Florida Museum of Natural History, University of Florida, Gainesville, FL, USA.
Department of Ecology and Evolutionary Biology, University of Tennessee, Knoxville, TN, 37996-1610, USA.
Nat Commun. 2024 May 27;15(1):4262. doi: 10.1038/s41467-024-48036-3.

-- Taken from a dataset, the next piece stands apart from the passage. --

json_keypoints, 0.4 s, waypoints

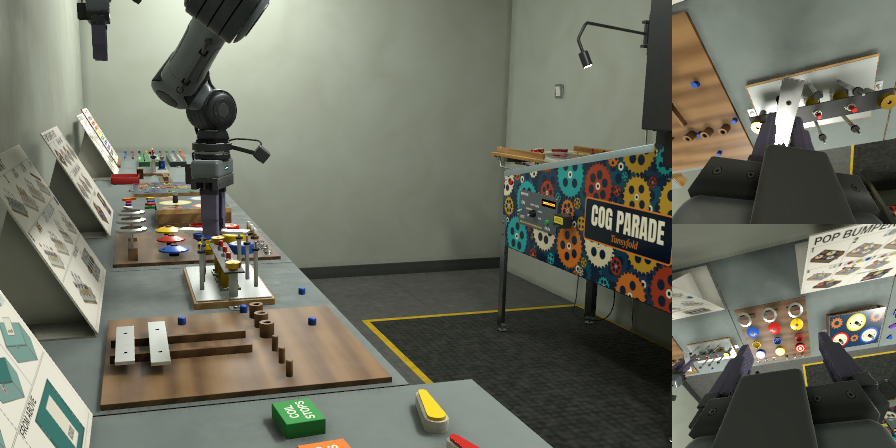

Root nodule symbiosis (RNS) is a complex trait that enables plants to access atmospheric nitrogen converted into usable forms through a mutualistic relationship with soil bacteria. Pinpointing the evolutionary origins of RNS is critical for understanding its genetic basis, but building this evolutionary context is complicated by data limitations and the intermittent presence of RNS in a single clade of ca. 30,000 species of flowering plants, i.e., the nitrogen-fixing clade (NFC). We developed the most extensive de novo phylogeny for the NFC and an RNS trait database to reconstruct the evolution of RNS. Our analysis identifies evolutionary rate heterogeneity associated with a two-step process: An ancestral precursor state transitioned to a more labile state from which RNS was rapidly gained at multiple points in the NFC. We illustrate how a two-step process could explain multiple independent gains and losses of RNS, contrary to recent hypotheses suggesting one gain and numerous losses, and suggest a broader phylogenetic and genetic scope may be required for genome-phenome mapping.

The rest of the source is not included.